Thursday 18 September 2014

What Has the MCS Ever Done for Us?




How to fix the Microgeneration Certification Scheme (MCS)


You pay your registration fees each year. You research each and every change to the regulations and make sure to adjust your paperwork, your working practices and the products you offer to keep in line with the rules. You engage with the annual audit of your work and put right anything the auditor finds. You go further and make changes to your processes to ensure these issues never recur. 

You are, in short, an ideal MCS installation company. The kind that the folks sitting in London running the scheme like to think that they have produced. 

The problem is that there's another installation company across town. They also have an MCS accreditation, after all it's needed for customers to access government incentive schemes. Their workmanship is shoddy, they don’t seem to be in it for the long haul and cut corners to make a quicker buck. They have accumulated a string of non-conformances on their paperwork from the annual MCS inspections but nothing ever happens, so they don't waste their time making changes. The inspector comes once a year, takes a cursory look at an installation of the company's own choosing (inspecting the roof work from the ground). So long as the company has one half-decent installation to show the inspector, they're good for another year.  This company can undercut its more diligent neighbour because it doesn't have the expense of bothering with the requirements of the MCS scheme or spending the time and care to put in the "high quality installations" the scheme claims to ensure. 

Back among the glass towers of London where industry representatives meet to oversee the MCS this company simply doesn't exist, or is at worst a 'bad apple', an isolated case. 
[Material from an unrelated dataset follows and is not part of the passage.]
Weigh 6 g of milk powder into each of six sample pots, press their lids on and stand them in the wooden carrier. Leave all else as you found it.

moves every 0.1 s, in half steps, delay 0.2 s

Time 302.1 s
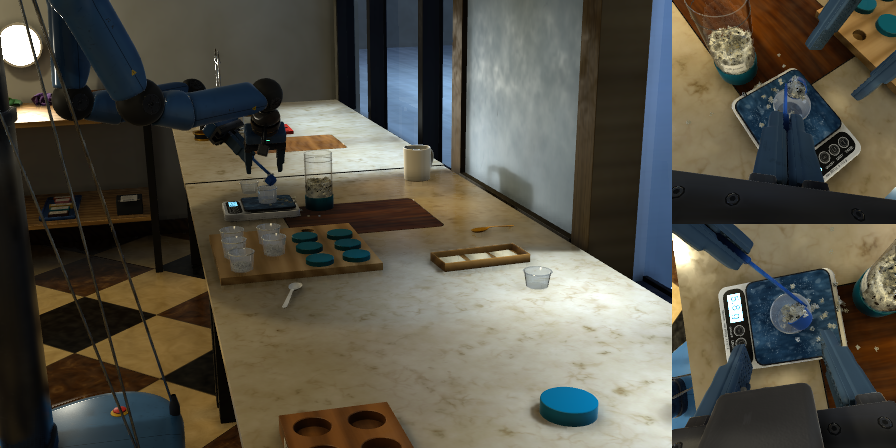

Unfortunately, the second company and their like are a very real in the minds of people who work for companies like the first and have to compete with them every single day of the year.  I have heard numerous stories from colleagues in the industry about companies "getting away with it", about complaints to MCS not adequately investigated and annual audits of installations that amount to little more than checking there really is a solar installation on the roof.  

This, in short, is the crisis of confidence that the MCS must recognise and urgently work to fix.  If scheme officials knows that there isn't a problem, that it really is just a very few bad apples then they should publish the evidence that has led them to reach this conclusion thereby reassuring an increasingly sceptical industry. 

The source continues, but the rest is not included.